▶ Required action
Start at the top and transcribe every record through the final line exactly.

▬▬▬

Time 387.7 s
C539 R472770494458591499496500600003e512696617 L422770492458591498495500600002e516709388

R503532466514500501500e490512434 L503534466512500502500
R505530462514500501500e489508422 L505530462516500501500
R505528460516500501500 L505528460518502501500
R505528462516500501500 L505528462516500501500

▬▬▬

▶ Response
Time 387.7 s
C539 R472770494458591499496500600003e512696617 L422770492458591498495500600002e516709388

R503532466514500501500e490512434 L503534466512500502500
R505530462514500501500e489508422 L505530462516500501500
R505528460516500501500 L505528460518502501500
R505528462516500501500 L505528462516500501500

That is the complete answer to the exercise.